I don’t have to tell you that nearly every Republican voted for VIDA, right? But they also had some Democratic help.
Democratic Sens. Bob Casey (Pa.), Joe Donnelly (Ind.), Heidi Heitkamp(N.D.), Doug Jones (Ala.), Joe Manchin (W.Va.), Claire McCaskill (Mo.) and Bill Nelson (Fla.) voted with Republicans to advance the bill. Everyone, besides Jones, is up for reelection in a state won by Trump in 2016.
Casey and Donnelly are Great Lakes senators, which is particularly maddening. But think about what that says: it says that red (or reddish) state senators feel that any environmental legislation is so toxic, even one as obvious and benign as this, that they are siding against it for cheap political points. Even though I doubt that there are many people in landlocked West Virginia too damn concerned with inconvenience to oceanic freight, Manchin sided against clean water.
That’s nuts. One of the consequences of opening up the Lakes to the world is that every river system that is connected to them can can be infested with invasives.

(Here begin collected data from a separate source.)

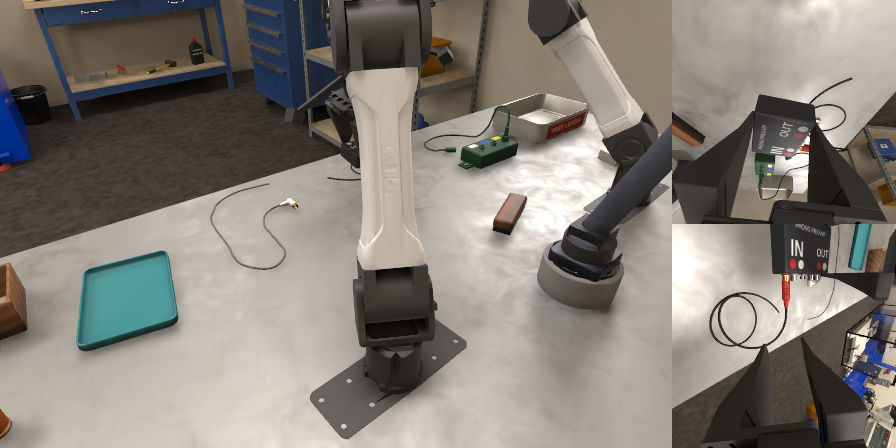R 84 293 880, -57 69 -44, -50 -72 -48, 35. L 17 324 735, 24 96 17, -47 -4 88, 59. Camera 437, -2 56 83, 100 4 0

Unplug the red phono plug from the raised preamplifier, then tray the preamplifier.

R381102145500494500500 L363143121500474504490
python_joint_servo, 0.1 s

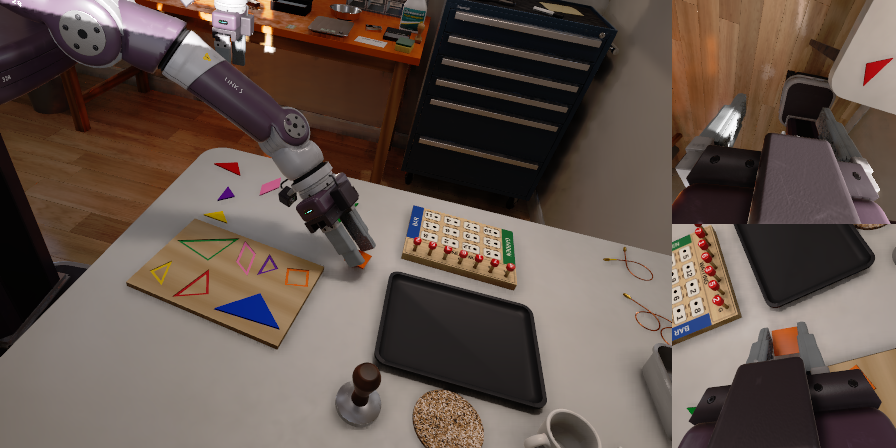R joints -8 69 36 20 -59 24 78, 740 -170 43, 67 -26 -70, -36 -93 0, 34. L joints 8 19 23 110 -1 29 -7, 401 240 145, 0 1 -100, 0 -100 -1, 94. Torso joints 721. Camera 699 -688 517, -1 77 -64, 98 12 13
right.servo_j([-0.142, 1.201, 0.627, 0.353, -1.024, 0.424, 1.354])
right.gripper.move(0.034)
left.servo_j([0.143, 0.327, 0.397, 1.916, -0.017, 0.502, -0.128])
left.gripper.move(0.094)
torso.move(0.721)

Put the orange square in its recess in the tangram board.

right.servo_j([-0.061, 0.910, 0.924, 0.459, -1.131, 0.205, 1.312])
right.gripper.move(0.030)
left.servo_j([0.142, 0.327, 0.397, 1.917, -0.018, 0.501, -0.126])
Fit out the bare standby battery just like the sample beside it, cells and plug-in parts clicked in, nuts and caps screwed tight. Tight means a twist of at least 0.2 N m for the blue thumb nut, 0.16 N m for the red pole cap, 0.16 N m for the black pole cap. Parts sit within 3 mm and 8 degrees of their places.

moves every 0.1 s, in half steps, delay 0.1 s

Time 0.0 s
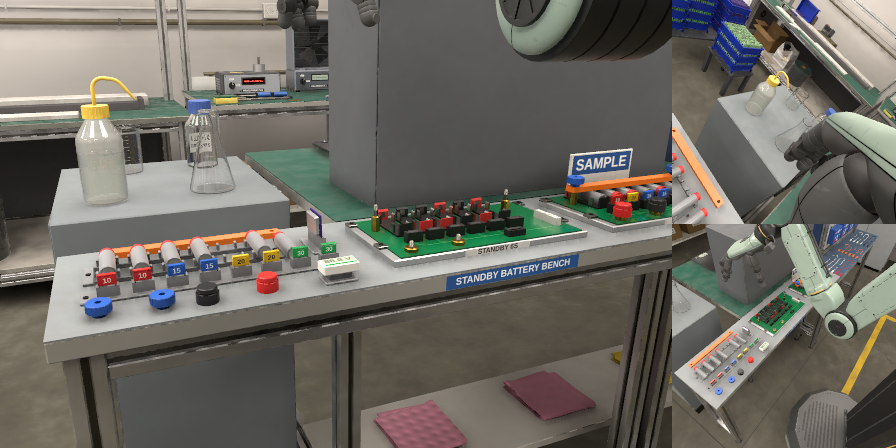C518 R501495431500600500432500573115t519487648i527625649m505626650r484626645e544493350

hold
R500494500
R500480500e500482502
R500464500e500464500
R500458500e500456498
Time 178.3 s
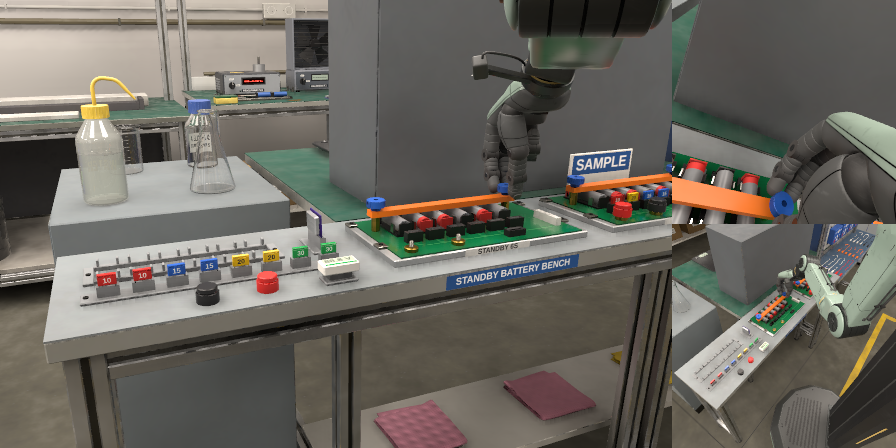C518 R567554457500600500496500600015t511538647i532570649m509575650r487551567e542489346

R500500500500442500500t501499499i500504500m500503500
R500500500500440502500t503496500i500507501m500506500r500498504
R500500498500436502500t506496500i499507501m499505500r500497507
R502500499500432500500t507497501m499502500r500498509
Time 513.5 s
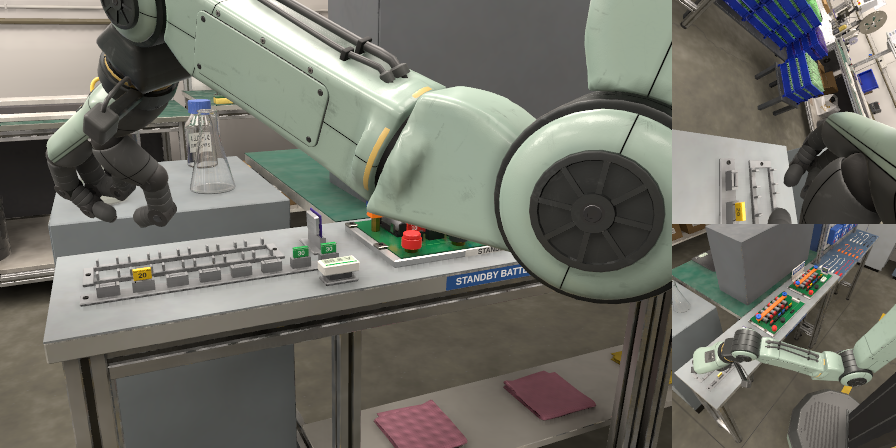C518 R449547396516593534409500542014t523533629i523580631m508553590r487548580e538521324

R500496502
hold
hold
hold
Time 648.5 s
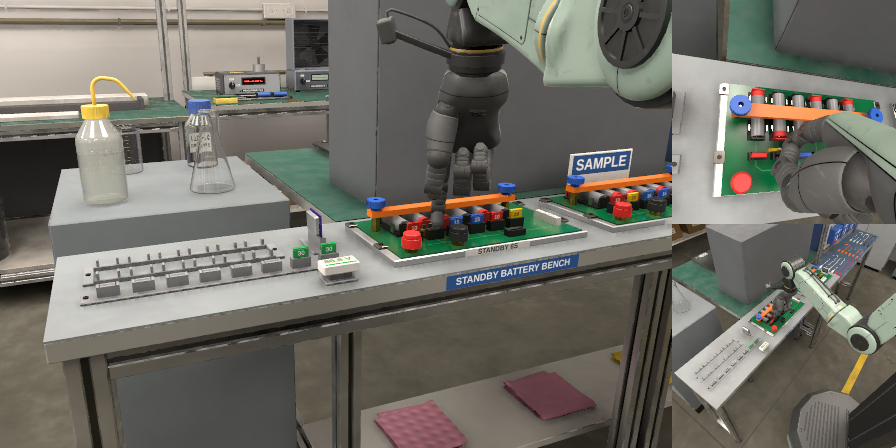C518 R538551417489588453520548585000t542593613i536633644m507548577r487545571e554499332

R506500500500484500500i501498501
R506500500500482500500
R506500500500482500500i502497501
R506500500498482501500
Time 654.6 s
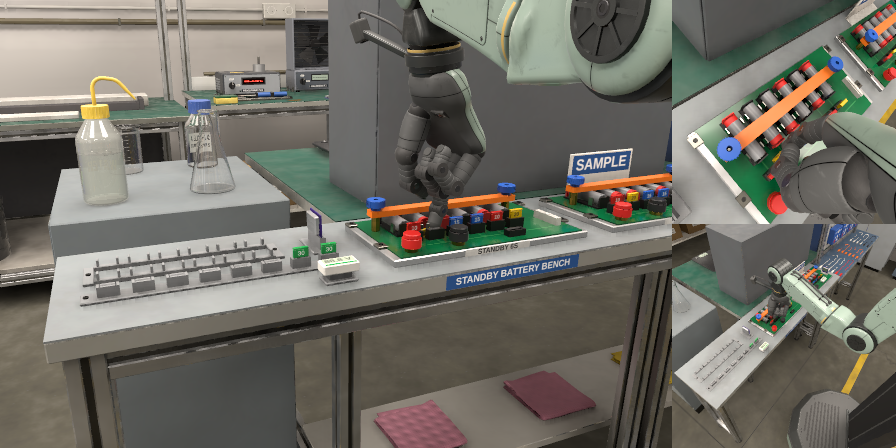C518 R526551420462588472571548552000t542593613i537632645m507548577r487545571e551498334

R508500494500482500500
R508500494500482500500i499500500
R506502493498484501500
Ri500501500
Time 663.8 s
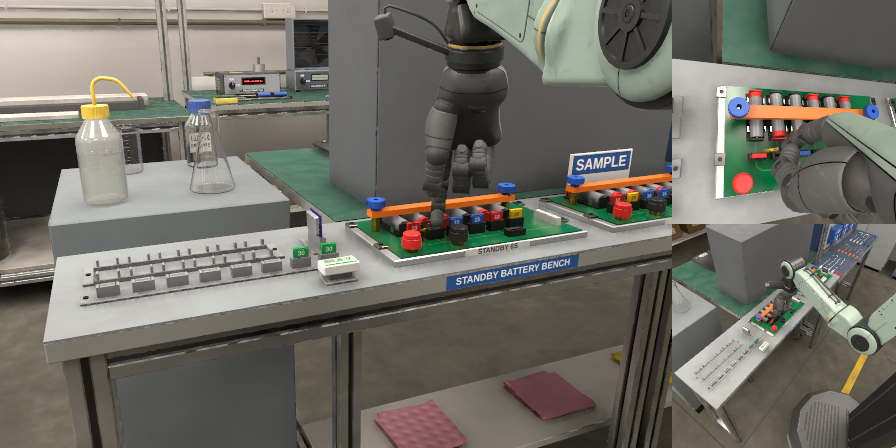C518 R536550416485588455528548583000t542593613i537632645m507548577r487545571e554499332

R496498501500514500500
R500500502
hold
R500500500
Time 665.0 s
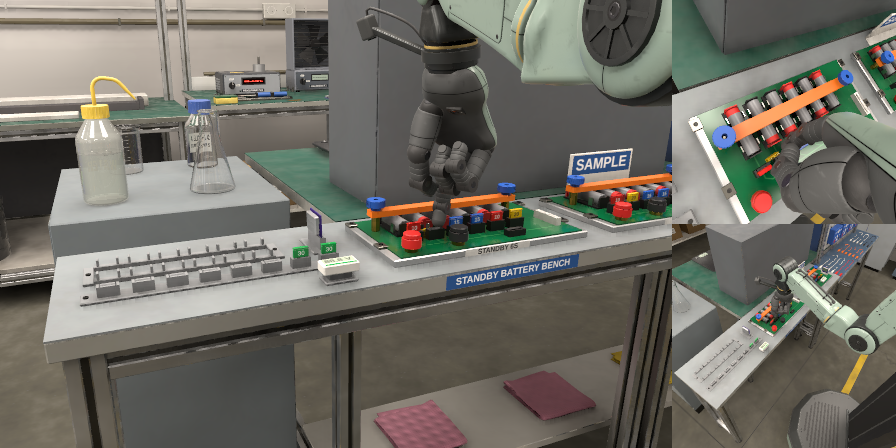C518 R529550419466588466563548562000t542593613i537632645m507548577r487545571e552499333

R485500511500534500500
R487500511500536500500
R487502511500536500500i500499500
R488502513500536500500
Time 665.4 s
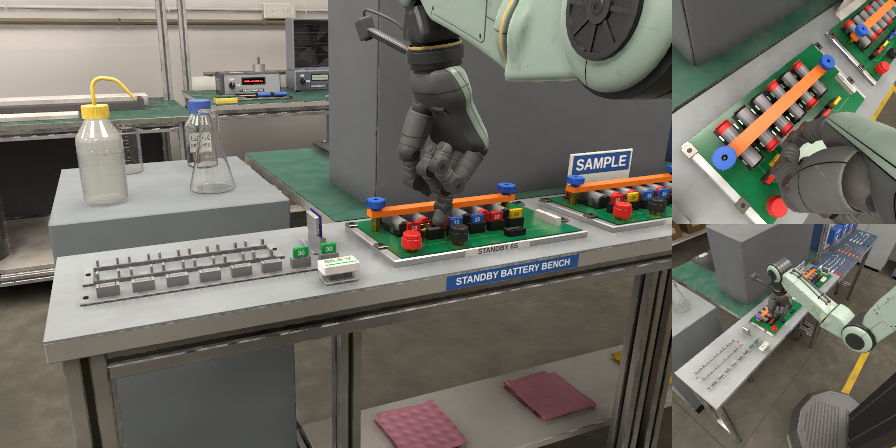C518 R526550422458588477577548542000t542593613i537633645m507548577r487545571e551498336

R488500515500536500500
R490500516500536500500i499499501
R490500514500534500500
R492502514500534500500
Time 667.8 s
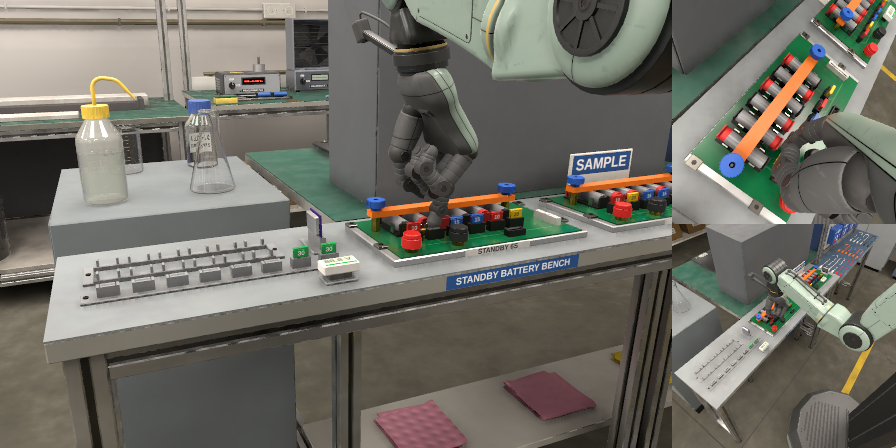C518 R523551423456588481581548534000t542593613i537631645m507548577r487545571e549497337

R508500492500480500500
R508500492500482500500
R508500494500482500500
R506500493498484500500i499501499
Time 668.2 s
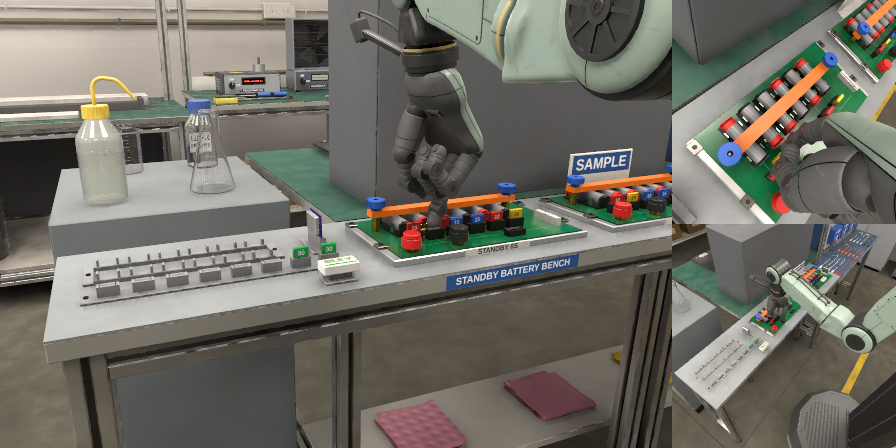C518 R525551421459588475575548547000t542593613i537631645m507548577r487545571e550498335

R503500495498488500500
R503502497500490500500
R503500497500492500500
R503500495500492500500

And since Chicago reversed the river, that means the Mississippi watershed, which includes the Ohio and all its tributaries, which includes the Kanawha and the Monagahela, which are in West Virginia. And I think the Missouri runs through North Dakota and, well, Missouri.
The point is, that thanks to geology and our economic choices, we’re all connected. It’s our politics that suffers a vast disconnect, where even pointing out that we should make it slightly harder for oxygen-killing mussels to infect every waterway, the source of our country’s strength, is some kind of commie tree-hugging bullshit.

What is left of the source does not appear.